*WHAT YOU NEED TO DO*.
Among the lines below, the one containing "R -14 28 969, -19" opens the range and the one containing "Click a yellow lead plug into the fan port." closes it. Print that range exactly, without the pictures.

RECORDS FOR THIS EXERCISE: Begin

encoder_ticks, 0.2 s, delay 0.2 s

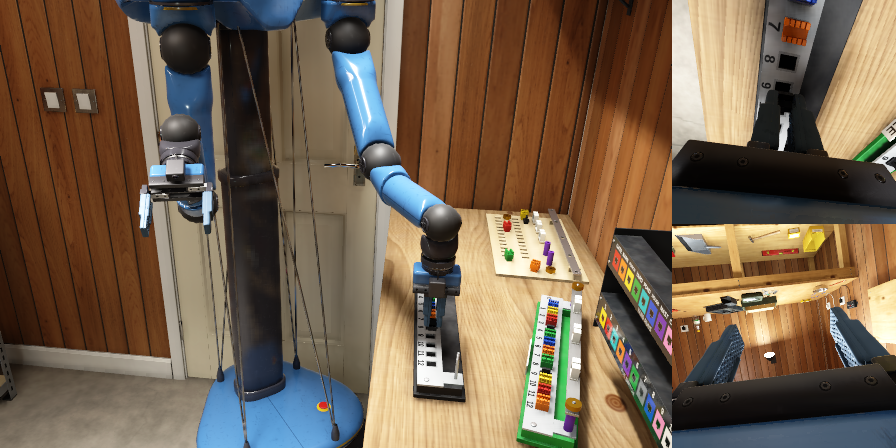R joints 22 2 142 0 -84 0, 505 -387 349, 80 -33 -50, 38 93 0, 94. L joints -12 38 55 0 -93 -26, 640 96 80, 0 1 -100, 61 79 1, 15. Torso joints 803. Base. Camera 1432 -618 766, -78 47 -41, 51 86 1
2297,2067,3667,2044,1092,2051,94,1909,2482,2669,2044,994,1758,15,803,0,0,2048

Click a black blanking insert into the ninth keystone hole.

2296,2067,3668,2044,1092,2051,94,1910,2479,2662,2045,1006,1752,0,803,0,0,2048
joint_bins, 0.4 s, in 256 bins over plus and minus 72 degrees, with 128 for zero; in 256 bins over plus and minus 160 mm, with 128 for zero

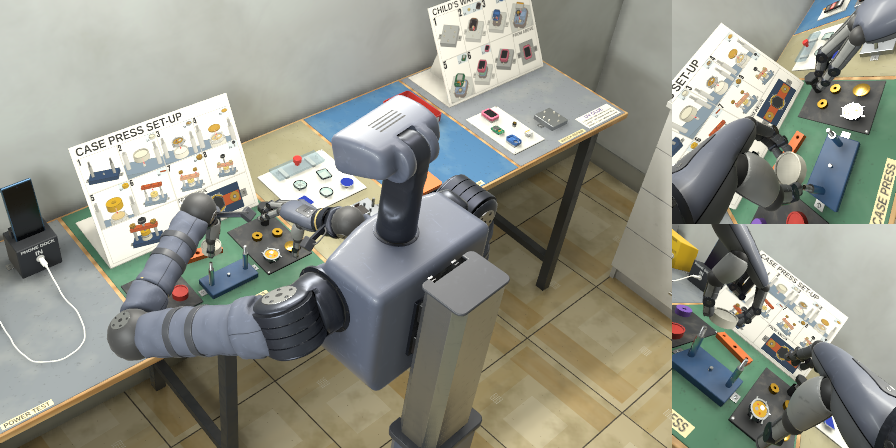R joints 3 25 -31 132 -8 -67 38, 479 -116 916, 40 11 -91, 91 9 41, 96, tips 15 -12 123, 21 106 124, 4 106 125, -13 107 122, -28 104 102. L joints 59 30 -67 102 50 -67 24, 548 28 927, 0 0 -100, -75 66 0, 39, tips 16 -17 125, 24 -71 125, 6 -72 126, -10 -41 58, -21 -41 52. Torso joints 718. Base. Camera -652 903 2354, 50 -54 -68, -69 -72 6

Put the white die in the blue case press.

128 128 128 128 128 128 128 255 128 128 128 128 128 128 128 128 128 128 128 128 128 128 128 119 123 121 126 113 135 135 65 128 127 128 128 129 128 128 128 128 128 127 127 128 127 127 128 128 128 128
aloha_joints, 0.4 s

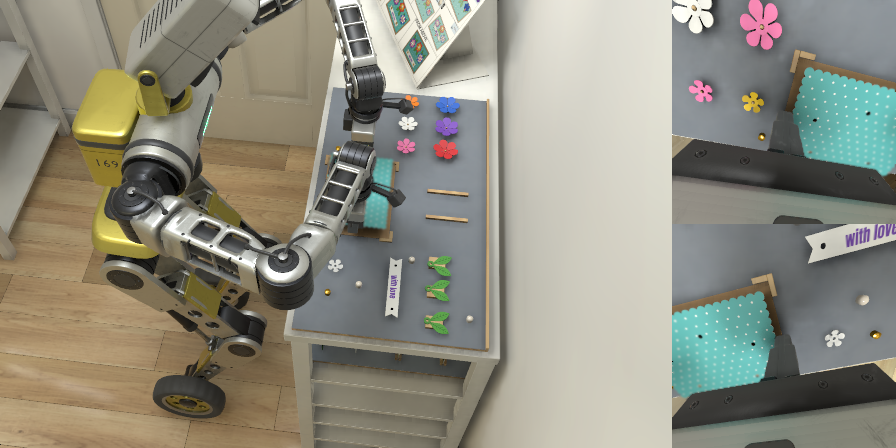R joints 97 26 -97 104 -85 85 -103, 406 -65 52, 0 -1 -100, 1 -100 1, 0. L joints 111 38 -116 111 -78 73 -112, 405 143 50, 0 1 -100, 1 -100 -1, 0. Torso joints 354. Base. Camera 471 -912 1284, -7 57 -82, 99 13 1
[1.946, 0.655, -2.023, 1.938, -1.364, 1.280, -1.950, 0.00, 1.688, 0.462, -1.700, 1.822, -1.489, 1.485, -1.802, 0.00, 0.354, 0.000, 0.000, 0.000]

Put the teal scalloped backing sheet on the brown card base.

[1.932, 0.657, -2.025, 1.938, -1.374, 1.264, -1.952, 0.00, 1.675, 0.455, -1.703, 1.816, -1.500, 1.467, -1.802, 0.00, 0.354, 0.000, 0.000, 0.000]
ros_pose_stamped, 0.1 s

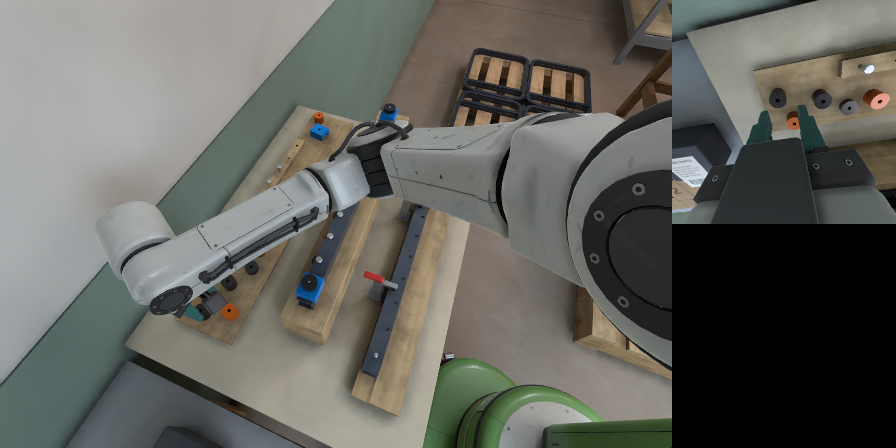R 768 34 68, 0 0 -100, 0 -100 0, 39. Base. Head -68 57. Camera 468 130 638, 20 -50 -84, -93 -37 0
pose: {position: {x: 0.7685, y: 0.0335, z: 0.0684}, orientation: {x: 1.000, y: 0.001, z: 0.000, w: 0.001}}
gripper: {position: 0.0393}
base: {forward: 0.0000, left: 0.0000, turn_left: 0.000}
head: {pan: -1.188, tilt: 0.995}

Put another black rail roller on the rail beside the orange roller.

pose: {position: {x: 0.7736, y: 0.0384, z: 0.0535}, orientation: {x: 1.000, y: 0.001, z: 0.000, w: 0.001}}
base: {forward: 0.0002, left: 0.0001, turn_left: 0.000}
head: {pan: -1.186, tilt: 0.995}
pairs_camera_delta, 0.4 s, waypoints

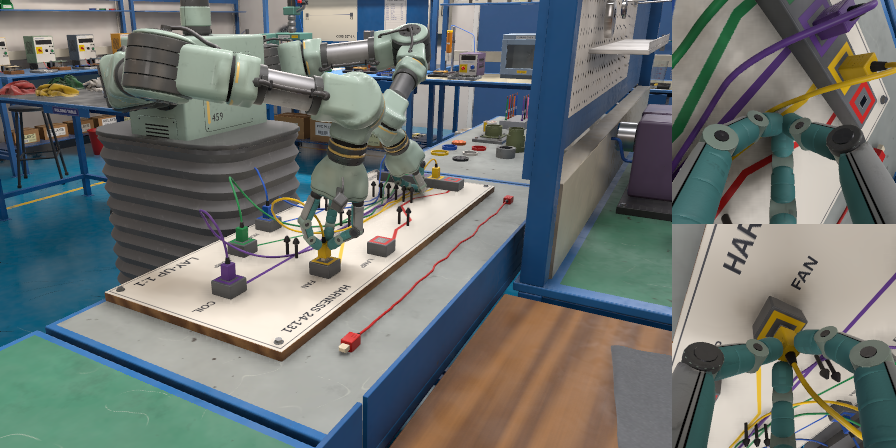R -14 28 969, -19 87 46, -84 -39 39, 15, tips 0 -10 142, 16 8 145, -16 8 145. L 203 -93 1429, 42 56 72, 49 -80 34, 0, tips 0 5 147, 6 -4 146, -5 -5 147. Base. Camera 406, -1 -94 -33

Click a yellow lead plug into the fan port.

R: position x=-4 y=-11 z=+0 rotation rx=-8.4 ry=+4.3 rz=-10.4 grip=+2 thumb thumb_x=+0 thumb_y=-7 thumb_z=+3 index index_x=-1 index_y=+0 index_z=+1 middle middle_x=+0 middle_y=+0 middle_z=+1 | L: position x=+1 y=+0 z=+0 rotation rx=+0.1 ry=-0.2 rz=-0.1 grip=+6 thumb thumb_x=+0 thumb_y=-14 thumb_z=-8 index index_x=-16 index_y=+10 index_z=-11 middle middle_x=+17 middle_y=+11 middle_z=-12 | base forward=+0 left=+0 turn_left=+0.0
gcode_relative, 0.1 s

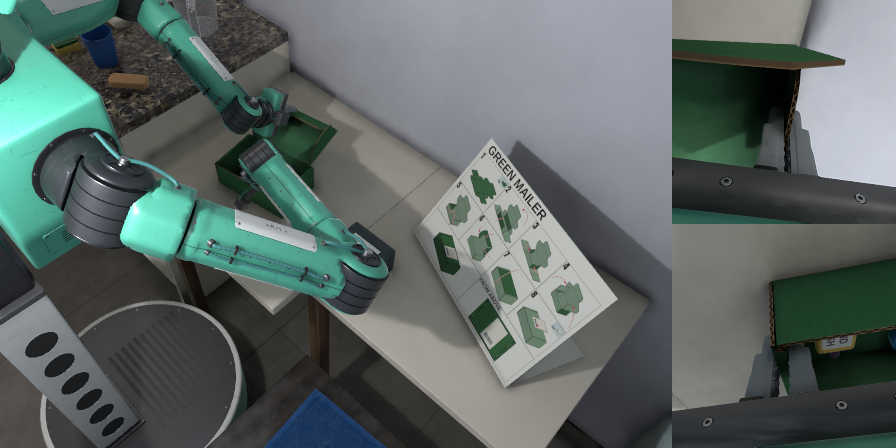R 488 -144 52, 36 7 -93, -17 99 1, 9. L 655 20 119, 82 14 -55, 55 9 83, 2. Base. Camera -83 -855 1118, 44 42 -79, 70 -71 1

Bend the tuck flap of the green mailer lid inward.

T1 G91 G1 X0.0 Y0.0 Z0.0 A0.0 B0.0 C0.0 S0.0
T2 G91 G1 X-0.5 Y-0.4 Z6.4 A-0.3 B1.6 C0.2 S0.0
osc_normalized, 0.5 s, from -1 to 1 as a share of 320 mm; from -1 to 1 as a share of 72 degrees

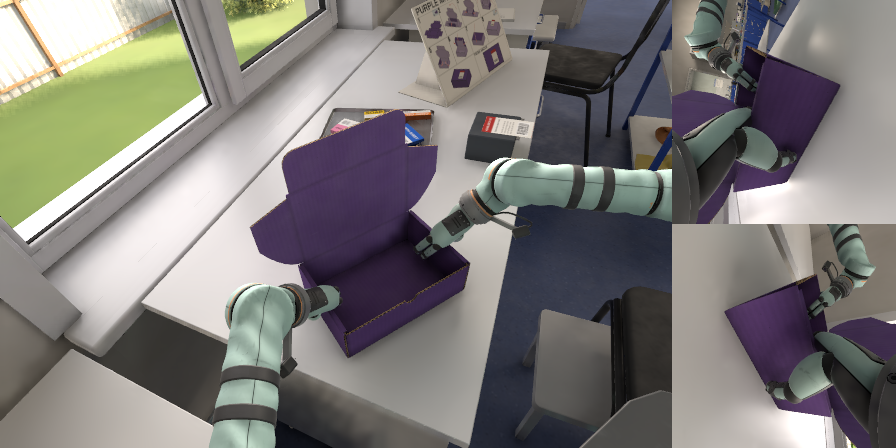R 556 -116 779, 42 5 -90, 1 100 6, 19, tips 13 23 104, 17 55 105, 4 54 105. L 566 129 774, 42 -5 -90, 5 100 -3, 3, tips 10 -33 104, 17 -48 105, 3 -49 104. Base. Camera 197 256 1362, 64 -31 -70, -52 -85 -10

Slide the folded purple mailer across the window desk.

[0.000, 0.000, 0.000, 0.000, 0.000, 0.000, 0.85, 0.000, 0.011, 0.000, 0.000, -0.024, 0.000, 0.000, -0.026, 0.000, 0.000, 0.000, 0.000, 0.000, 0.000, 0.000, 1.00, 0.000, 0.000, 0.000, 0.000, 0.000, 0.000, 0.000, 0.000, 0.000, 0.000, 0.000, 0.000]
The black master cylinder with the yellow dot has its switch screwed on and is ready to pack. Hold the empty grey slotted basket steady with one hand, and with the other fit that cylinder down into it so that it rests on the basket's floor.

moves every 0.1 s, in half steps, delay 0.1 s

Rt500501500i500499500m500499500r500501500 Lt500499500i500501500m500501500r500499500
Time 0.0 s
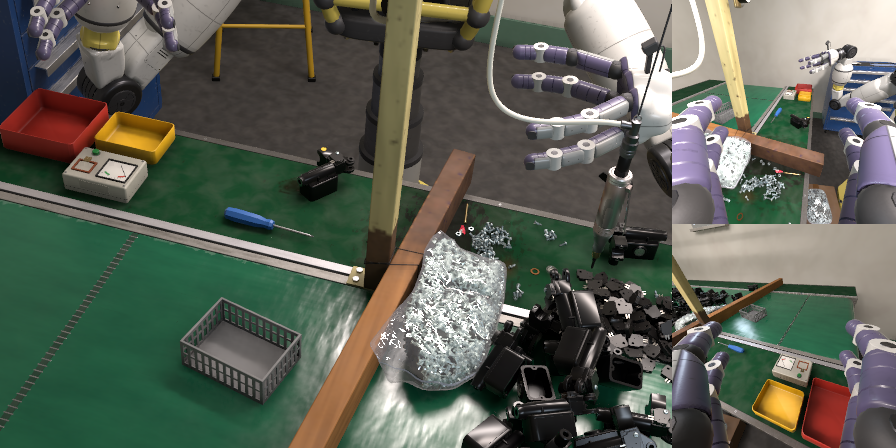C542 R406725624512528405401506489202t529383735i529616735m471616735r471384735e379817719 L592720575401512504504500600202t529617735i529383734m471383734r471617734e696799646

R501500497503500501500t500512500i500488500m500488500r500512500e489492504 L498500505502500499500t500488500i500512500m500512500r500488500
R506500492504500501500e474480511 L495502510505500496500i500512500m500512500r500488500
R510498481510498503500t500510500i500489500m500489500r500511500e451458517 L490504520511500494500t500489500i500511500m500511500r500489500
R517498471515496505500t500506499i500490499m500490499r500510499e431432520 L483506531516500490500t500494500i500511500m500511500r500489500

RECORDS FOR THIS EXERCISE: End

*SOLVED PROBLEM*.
R -14 28 969, -19 87 46, -84 -39 39, 15, tips 0 -10 142, 16 8 145, -16 8 145. L 203 -93 1429, 42 56 72, 49 -80 34, 0, tips 0 5 147, 6 -4 146, -5 -5 147. Base. Camera 406, -1 -94 -33

Click a yellow lead plug into the fan port.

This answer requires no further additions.